OpenAI, ChatGPT’s Parent Company unveils a new model customisation technique- Reinforcement Fine-Tuning. This new technique allows users to create expert models based on their data set to suit their purposes specifically complex, domain-specific tasks. The OpenAI team unveiled it in their ongoing 12 Days, 12 Livestreams. 

It aims to embolden the idea of making personal, domain-specific, and well-versed models tailored to fit the requirements emerging in a particular profession a dream coming true. This particular development is a significant stride in the way of the ultimate AGI model that the world is aspiring for, currently.  

How does it work? 

This new model customization approach allows developers to tailor our models by training them on a diverse set of tasks, ranging from dozens to thousands of high-quality examples. By providing reference answers, developers can evaluate the model's responses and guide its reasoning process. 

This method enhances the model's ability to tackle similar problems, improving its precision and performance within specific domains.

Learn and not mimic 

The new technique introduced by the company aims to train the IA model to learn reasoning and develop reasoning skills catering to domain-specific expertise.
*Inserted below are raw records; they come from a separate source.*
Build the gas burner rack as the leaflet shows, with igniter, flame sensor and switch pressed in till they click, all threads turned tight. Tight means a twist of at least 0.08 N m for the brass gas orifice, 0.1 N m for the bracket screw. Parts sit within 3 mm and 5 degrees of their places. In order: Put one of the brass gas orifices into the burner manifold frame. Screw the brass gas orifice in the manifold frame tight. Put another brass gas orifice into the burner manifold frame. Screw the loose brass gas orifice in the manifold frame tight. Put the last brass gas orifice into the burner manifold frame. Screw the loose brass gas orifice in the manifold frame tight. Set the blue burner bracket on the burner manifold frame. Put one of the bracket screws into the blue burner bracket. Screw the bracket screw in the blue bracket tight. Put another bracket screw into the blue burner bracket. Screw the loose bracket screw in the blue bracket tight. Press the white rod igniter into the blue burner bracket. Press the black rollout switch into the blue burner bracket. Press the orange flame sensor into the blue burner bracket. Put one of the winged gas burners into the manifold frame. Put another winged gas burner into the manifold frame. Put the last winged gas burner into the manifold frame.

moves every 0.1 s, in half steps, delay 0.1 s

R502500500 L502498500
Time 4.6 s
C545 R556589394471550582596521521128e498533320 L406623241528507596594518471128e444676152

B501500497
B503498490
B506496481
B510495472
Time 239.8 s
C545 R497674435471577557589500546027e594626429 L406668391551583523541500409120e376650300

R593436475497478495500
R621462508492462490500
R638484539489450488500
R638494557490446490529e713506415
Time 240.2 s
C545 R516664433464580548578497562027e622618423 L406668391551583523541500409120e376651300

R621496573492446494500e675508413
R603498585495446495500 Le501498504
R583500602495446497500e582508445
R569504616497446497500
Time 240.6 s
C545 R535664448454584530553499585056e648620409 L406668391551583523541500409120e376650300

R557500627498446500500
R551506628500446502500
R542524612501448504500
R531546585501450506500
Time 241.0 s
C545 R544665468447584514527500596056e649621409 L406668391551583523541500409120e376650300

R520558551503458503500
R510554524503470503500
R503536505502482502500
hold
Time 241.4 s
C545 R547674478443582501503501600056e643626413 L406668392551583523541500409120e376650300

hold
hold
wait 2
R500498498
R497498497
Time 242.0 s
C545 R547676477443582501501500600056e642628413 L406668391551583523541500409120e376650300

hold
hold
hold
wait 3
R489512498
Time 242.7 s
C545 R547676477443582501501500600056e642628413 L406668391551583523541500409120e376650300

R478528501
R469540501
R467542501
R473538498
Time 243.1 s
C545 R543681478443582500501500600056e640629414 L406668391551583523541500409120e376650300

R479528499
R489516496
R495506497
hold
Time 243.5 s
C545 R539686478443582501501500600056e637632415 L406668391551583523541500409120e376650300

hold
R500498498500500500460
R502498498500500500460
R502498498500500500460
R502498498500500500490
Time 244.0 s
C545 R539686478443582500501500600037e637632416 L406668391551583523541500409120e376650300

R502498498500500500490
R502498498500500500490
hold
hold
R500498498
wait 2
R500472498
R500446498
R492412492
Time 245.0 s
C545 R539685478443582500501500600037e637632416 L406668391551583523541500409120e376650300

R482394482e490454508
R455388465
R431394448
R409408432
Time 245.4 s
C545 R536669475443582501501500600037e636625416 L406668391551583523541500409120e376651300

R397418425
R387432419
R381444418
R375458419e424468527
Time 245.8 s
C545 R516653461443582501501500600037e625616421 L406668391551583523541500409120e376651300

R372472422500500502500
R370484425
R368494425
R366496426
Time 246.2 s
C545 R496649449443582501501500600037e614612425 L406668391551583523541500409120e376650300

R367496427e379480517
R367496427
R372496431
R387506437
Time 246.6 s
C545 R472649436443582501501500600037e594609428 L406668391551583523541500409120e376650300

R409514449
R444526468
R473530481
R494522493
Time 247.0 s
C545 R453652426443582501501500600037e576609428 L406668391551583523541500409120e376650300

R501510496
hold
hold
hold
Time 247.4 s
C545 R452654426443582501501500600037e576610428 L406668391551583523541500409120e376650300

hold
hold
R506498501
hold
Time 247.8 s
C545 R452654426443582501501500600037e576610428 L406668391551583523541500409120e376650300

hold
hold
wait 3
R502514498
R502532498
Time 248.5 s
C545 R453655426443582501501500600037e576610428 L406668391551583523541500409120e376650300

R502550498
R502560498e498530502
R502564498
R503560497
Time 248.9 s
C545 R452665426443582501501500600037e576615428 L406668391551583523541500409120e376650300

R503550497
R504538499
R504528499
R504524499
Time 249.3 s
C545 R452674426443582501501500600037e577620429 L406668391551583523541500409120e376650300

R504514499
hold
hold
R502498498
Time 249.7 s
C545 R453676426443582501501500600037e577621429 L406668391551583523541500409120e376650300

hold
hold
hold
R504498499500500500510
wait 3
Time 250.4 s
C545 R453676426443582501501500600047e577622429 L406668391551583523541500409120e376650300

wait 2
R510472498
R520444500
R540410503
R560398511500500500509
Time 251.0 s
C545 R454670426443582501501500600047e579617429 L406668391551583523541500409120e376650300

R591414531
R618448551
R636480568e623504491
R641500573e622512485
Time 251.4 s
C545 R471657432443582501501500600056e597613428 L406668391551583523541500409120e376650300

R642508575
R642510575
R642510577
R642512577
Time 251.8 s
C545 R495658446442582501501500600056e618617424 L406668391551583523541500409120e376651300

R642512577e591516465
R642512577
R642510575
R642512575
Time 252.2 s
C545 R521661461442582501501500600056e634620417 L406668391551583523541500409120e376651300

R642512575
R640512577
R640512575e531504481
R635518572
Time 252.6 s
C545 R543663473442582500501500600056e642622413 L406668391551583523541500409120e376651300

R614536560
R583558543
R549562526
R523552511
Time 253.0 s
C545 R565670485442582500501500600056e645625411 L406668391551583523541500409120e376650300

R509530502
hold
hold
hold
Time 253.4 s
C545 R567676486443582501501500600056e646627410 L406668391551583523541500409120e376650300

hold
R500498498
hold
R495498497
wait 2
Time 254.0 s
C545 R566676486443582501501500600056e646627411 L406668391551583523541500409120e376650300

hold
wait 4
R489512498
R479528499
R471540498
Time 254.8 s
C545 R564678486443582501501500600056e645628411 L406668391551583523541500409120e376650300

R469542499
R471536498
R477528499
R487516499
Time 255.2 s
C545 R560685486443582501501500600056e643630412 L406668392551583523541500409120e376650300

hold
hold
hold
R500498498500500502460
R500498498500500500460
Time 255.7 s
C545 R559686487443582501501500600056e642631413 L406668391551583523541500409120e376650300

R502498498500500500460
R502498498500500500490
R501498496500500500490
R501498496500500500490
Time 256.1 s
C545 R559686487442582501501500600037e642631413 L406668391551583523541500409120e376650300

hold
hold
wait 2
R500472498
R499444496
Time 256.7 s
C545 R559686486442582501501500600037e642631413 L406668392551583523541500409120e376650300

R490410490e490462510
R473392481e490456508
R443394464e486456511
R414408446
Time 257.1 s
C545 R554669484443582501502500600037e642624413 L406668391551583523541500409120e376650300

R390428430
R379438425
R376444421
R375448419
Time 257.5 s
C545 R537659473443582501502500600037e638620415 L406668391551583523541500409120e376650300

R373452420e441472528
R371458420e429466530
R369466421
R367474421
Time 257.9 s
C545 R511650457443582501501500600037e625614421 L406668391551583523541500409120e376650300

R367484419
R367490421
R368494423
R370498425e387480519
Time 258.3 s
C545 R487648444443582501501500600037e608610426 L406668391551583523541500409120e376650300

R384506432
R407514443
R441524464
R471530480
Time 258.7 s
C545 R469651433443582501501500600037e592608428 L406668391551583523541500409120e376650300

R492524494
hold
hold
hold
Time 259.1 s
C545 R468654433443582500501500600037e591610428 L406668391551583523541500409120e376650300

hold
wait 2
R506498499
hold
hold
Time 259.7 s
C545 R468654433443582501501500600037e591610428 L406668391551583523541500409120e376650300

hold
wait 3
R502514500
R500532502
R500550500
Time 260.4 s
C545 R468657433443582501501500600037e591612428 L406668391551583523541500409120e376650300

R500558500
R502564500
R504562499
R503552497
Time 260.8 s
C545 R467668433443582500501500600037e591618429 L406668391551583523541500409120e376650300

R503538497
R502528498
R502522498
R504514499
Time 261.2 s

This is a milestone in AI research as it drives LLMs out of mechanic exercise and trains them for the real stuff which is learning & reasoning.   

How is reinforcement important? 

Reinforcement plays a pivotal role here as this would enable the model to develop the ability to reason utilizing the learnings from a large data set and then behave accordingly. This even allows the model to trace back the path of reasoning for the right answer and disincentivize the wrong path creating an evident track to follow for future responses. 

RFT in research 

“Assessing rare diseases is kind of hard because you kind of have to have two things. You have to have a sort of expert domain knowledge about the medical side of things and you also have to have uh sort of systematic reasoning over the biomedical data and this is an area where we think that the o1 model can help us out with its,” said Justin, a computational Biologist with Berkeley lab. 

Real-world usage

The domain-specific approach adopted by the company makes it highly appealing for sectors like law, Finance, Insurance, and Engineering. One real-world example that the company itself has tod in its announcement is its experimentation in assisting the legal consuls of Thomson Reuters in the legal aspects.